You are viewing a plain text version of this content. The canonical link for it is here.
Posted to dev@hive.apache.org by Sergio Pena <se...@cloudera.com> on 2017/01/27 16:18:36 UTC

Re: Review Request 54065: HIVE-15282: Different modification times are used when an index is built and when its staleness is checked

-----------------------------------------------------------
This is an automatically generated e-mail. To reply, visit:
https://reviews.apache.org/r/54065/#review163281
-----------------------------------------------------------




ql/src/java/org/apache/hadoop/hive/ql/exec/DDLTask.java (line 968)
<https://reviews.apache.org/r/54065/#comment234715>

    shouldn't be easier if we set the dataLocation modification time first to lastModificationTime, and then compare this value with the rest of the partitions found? This way we could avoid the null value and the Long object, and use long instead.

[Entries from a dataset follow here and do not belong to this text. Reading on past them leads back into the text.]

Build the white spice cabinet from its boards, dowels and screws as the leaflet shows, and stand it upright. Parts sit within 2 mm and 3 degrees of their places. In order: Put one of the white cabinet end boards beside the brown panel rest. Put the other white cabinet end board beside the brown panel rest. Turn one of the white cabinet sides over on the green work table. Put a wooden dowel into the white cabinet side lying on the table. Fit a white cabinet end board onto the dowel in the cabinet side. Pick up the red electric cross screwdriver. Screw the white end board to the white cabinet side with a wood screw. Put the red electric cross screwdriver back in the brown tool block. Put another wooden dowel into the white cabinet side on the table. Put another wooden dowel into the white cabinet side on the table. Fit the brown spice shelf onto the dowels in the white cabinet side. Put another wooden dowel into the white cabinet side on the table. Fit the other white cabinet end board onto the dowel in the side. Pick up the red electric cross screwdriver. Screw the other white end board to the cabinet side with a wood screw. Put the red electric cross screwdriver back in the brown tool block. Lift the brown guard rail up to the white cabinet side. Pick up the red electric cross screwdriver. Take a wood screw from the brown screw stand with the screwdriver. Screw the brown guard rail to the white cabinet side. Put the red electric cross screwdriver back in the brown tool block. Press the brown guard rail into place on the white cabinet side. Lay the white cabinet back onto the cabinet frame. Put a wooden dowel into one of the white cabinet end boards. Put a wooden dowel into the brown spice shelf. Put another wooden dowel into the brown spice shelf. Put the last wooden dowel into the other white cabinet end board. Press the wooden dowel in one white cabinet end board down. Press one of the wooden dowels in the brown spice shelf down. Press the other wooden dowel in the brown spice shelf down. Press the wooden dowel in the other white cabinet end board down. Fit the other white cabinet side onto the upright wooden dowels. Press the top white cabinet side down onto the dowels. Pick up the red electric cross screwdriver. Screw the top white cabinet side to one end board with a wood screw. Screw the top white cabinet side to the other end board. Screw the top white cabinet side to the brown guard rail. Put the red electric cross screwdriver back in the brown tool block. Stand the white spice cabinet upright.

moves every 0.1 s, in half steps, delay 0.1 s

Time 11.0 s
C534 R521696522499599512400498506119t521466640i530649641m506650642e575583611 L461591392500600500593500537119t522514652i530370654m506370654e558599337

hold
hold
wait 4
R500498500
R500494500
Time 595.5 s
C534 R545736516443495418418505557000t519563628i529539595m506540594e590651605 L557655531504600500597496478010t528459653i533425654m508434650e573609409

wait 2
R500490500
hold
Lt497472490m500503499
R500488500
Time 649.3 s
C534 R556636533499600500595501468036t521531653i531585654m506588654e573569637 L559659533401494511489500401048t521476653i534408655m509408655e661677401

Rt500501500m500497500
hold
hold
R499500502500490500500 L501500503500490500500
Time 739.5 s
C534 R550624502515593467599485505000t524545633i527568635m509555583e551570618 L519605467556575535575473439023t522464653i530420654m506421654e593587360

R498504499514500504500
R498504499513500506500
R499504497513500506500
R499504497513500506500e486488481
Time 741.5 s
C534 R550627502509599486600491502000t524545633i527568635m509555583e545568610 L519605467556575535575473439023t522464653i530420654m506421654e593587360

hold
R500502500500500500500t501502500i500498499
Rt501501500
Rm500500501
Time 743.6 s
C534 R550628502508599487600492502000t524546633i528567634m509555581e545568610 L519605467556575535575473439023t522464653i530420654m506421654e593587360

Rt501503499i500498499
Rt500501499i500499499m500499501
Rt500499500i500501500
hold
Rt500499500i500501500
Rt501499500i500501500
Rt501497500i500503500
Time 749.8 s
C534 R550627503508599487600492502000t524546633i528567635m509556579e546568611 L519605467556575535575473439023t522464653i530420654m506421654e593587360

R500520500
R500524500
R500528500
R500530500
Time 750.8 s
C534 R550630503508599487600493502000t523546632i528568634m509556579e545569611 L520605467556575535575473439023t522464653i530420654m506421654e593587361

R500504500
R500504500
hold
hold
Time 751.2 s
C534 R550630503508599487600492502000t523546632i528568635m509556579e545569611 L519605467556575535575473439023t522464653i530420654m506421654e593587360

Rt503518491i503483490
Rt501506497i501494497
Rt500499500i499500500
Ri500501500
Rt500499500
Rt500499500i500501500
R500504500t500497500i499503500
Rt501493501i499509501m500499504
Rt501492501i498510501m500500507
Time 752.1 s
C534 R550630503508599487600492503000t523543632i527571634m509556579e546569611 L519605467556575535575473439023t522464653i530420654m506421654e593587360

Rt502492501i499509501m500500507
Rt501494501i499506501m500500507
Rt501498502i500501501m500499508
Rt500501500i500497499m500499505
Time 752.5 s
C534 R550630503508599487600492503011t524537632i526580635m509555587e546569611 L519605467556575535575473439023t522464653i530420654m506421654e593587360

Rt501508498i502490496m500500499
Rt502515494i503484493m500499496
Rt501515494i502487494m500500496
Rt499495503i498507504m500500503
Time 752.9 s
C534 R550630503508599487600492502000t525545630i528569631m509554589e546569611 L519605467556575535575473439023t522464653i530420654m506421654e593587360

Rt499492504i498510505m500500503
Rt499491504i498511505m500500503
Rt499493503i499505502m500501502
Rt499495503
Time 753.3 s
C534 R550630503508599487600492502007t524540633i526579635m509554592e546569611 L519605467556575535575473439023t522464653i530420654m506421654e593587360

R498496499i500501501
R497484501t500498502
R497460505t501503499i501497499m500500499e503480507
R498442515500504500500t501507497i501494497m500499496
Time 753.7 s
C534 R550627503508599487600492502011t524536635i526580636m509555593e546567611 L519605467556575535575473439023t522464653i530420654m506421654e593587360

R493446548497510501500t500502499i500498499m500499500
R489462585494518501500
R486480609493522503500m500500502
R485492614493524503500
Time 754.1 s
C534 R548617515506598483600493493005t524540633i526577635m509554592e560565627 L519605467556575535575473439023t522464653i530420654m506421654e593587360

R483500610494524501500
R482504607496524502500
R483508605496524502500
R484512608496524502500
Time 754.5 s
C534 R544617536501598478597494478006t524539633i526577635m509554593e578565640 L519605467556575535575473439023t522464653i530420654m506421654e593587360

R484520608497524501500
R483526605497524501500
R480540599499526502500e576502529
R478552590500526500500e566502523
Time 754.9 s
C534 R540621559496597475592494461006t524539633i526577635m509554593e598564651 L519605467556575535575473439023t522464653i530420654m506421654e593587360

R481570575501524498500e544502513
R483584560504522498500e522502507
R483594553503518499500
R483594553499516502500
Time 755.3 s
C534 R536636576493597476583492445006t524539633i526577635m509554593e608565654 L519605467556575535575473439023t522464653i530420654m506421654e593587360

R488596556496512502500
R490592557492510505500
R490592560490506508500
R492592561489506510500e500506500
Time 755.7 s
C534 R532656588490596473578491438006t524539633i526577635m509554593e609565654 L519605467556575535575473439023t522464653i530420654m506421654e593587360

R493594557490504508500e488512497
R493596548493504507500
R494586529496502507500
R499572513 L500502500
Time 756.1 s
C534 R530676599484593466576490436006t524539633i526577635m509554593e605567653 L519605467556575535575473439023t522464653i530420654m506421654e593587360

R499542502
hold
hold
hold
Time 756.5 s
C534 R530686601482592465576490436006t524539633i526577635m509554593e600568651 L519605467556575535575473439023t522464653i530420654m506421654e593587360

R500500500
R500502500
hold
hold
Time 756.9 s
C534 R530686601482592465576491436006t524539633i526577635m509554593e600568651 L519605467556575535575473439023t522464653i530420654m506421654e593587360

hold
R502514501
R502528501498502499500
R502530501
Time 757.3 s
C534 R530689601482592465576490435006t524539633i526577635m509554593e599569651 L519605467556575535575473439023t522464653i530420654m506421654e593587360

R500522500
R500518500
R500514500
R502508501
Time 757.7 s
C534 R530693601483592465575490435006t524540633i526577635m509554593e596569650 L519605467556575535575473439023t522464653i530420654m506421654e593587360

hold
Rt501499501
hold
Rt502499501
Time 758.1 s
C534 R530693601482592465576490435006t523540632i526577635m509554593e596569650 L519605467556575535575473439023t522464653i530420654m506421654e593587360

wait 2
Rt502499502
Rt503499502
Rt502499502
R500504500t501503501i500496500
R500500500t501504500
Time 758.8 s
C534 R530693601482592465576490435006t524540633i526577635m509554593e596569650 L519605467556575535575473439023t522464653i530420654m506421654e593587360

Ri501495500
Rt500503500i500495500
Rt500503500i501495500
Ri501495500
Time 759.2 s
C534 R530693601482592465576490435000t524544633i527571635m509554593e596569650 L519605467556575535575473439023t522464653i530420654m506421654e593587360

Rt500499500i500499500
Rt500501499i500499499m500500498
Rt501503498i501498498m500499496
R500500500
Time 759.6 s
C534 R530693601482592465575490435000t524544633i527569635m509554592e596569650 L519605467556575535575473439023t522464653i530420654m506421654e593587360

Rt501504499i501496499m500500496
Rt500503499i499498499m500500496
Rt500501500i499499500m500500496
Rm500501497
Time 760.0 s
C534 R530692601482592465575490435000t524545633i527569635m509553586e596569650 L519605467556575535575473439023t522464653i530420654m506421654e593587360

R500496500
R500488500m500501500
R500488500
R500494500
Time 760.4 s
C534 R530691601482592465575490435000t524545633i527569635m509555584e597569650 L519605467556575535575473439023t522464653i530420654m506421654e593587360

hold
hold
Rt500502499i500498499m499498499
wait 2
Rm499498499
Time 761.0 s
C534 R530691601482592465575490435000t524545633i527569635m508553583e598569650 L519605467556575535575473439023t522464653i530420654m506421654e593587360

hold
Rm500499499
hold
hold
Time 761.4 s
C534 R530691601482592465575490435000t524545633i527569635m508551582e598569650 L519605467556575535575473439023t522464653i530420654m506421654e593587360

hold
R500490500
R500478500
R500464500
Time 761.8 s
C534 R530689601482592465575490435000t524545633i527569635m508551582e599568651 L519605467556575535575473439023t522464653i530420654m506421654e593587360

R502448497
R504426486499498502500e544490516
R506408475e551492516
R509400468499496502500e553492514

ql/src/java/org/apache/hadoop/hive/ql/exec/DDLTask.java (line 972)
<https://reviews.apache.org/r/54065/#comment234712>

    If this condition does not happen ever, then lastModificationTime will end up being null, and basePartTs will contain the null value. Should we use the dataLocation timestamp in case of this condition is never called?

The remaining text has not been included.